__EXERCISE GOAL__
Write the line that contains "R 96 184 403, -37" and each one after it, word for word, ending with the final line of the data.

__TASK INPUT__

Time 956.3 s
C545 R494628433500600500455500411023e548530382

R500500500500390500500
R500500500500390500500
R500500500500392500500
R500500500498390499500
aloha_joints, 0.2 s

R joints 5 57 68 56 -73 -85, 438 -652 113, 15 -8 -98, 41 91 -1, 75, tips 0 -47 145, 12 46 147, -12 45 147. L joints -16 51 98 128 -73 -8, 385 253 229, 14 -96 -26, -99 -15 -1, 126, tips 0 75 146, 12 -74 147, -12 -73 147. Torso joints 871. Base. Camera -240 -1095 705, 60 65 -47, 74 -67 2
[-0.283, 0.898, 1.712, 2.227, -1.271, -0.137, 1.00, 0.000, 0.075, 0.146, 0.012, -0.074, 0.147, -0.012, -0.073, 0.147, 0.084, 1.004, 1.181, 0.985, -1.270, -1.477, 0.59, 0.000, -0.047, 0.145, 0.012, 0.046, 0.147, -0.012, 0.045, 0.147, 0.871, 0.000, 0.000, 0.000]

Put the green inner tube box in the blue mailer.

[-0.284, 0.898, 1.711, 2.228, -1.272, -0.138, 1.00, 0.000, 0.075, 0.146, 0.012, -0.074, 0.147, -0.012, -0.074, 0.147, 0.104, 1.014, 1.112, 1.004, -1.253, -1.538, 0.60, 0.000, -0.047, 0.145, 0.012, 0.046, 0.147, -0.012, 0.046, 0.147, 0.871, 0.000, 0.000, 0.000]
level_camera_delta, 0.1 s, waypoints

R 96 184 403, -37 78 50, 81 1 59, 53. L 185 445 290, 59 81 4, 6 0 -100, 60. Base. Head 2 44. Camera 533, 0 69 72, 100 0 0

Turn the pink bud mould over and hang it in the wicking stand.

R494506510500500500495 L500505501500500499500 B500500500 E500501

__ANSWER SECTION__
R 96 184 403, -37 78 50, 81 1 59, 53. L 185 445 290, 59 81 4, 6 0 -100, 60. Base. Head 2 44. Camera 533, 0 69 72, 100 0 0

Turn the pink bud mould over and hang it in the wicking stand.

R494506510500500500495 L500505501500500499500 B500500500 E500501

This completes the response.